The sad truth is that ‘open-source’ and ‘widely-used’ are qualities the NSA can’t resist; they present an information-rich opportunity for cracking. There is no white-knight brotherhood of open-source wizards who will write a secure encryption program with a cute GUI that will work properly for long.
If we’re going to reclaim online privacy, the general public will need to be more savvy and suspicious than we have been in the past. The easy-to-use and effective encryption program that the ACLU and Snowden call for will be a constantly moving target. Is the general public ready for the hunt?

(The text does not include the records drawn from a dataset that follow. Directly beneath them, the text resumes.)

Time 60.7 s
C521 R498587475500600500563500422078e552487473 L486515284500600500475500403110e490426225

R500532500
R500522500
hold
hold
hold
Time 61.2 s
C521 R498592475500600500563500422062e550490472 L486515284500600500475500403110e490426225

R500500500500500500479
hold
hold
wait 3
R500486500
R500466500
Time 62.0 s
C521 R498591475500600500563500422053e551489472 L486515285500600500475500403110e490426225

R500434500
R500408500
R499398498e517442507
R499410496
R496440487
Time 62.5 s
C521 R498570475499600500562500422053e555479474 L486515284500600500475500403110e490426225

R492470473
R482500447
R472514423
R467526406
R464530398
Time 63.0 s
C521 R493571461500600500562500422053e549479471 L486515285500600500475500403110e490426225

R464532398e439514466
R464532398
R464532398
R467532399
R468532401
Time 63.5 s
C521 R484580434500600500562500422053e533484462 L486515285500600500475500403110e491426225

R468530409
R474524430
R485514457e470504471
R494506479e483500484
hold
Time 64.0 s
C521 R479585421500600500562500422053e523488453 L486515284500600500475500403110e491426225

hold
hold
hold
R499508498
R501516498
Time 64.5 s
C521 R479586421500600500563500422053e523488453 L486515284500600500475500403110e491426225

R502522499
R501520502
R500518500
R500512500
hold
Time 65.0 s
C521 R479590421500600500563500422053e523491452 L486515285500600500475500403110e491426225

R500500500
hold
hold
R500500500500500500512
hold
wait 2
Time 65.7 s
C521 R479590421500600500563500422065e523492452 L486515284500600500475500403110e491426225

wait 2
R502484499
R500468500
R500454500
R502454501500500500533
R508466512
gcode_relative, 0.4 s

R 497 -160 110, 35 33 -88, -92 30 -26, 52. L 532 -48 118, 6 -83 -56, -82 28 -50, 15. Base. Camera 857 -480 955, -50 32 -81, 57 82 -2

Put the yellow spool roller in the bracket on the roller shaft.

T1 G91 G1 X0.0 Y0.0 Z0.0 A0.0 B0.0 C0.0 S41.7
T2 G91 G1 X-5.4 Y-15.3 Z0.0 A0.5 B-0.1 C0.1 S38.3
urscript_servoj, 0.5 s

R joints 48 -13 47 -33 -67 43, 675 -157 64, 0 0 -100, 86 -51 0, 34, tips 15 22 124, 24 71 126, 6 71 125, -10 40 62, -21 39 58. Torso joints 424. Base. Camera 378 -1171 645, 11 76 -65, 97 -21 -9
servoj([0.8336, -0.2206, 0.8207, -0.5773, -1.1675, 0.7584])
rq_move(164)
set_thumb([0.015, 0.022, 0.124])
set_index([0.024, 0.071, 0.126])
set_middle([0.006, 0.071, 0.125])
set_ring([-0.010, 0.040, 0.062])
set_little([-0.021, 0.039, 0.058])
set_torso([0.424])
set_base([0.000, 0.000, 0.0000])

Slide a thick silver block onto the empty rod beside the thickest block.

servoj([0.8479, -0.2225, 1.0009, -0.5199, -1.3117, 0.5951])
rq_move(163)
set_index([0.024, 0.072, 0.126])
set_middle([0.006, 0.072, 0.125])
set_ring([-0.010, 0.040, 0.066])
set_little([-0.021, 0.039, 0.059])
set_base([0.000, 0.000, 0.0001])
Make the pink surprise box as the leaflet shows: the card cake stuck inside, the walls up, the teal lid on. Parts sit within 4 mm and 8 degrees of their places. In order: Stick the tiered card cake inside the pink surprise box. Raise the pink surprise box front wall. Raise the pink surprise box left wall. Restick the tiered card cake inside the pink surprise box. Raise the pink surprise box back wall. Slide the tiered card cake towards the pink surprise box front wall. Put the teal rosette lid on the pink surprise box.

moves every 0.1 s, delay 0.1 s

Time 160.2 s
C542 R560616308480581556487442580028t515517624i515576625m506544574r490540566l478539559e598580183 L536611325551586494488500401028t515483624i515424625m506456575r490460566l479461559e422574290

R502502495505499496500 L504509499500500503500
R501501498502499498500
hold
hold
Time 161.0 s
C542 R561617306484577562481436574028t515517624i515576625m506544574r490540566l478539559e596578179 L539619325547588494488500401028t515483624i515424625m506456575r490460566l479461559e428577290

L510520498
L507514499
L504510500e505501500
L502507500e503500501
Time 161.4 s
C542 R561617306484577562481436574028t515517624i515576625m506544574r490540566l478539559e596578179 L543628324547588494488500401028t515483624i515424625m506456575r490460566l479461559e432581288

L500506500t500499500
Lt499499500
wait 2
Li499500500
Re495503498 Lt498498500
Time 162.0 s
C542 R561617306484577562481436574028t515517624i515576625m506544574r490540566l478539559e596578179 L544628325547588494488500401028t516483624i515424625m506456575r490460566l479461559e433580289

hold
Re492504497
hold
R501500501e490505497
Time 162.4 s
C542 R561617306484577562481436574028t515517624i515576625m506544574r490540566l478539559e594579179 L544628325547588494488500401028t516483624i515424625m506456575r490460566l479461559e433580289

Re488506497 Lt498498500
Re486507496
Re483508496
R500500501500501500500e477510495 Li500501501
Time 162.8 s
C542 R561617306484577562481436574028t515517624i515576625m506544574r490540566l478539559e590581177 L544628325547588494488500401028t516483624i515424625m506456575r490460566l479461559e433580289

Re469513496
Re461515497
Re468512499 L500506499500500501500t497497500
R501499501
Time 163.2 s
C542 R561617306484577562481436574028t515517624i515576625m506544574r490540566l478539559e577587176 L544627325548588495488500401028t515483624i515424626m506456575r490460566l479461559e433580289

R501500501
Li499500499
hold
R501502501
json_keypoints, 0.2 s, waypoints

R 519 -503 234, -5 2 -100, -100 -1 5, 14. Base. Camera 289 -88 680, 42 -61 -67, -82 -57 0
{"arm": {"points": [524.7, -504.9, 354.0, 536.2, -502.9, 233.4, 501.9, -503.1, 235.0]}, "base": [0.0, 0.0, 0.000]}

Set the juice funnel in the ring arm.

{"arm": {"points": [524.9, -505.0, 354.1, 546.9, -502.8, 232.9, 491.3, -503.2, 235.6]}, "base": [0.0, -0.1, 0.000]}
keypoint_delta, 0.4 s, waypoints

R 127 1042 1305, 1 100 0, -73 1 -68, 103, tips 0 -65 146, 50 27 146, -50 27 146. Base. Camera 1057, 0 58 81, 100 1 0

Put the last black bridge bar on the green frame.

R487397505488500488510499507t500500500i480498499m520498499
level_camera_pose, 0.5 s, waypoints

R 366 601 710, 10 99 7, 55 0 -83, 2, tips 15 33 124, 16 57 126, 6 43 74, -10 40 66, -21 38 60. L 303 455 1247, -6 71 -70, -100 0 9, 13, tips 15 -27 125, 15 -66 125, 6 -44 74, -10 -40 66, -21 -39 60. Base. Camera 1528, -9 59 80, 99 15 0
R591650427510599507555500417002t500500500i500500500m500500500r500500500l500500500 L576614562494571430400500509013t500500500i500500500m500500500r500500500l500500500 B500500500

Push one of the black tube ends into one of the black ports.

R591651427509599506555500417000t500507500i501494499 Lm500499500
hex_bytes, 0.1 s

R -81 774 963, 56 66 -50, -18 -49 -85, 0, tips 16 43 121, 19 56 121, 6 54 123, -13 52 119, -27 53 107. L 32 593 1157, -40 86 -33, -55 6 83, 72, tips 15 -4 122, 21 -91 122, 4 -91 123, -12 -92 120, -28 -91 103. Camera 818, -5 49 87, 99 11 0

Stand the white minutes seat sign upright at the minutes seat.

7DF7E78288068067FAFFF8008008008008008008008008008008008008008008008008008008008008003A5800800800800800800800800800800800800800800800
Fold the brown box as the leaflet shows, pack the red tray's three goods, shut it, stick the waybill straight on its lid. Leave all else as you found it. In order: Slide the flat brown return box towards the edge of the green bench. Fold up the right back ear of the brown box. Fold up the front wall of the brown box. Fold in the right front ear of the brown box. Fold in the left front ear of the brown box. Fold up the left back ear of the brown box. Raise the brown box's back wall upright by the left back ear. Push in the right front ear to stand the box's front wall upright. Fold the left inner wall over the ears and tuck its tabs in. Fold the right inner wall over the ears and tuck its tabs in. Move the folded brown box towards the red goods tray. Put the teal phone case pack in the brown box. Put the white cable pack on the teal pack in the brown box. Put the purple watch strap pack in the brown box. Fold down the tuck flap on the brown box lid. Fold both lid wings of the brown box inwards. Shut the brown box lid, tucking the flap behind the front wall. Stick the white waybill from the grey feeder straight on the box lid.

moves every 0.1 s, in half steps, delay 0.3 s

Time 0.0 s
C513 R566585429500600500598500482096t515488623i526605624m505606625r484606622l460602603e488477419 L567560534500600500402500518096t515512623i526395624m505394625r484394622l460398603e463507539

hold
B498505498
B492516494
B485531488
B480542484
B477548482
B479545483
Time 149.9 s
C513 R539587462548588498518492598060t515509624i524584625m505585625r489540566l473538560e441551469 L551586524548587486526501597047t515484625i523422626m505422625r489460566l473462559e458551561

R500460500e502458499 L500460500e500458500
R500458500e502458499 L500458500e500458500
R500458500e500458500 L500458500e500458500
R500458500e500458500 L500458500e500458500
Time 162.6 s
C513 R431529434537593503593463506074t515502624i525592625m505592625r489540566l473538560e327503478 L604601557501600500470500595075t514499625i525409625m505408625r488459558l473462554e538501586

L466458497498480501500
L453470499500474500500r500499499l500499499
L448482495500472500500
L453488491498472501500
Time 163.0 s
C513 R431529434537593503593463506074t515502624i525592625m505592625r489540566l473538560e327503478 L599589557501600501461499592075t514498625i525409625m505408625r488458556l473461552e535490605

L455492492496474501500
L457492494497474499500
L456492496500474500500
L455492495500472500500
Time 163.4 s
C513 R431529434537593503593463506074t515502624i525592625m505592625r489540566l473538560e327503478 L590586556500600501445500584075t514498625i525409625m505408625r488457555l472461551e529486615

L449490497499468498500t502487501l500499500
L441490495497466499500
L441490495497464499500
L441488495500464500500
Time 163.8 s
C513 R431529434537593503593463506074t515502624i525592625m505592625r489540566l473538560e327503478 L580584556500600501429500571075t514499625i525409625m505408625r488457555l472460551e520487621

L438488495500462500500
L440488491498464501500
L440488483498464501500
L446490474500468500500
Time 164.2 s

Until they are, shouting for ‘more encryption’ is counterproductive.
Edward Snowden did a great thing for humanity when he exposed the NSA’s, and partner spying operations’, offensive practices against the people they’re supposed to serve. I don’t begrudge him trying to scrape out a life from what’s left to him; kowtowing to Putin and his American Buddies is part of that. However, it is now in the public’s interest to take whatever Edward says with a grain of salt.
So what do we do? Ending with another quote from Kamp/FOSDEM 2014, where he address the audience directly, NOT as an imaginary NSA agent!
The standard reaction in the open-source environment to Edward Snowden’s disclosures has been “We need to strengthen the protocols! We need to have SSL everywhere!” I think that misses the point by a large margin. The things that have been published by the Snowden documents, by now, are the things that the general public can understand reading their newspaper. The stuff we would be interested in have not been published and maybe never will. Attempting to add more encryption is just likely to have more broken encryption on the internet. This is not a technical problem, this is a political problem. It must be solved by political means. That means find politicians in your country who can understand this and make sure they understand it. If you cannot find these politicians, get you some… This is your children’s, grandchildren’s future society you’re looking at.
I think Kamp understands the ACLU better than most.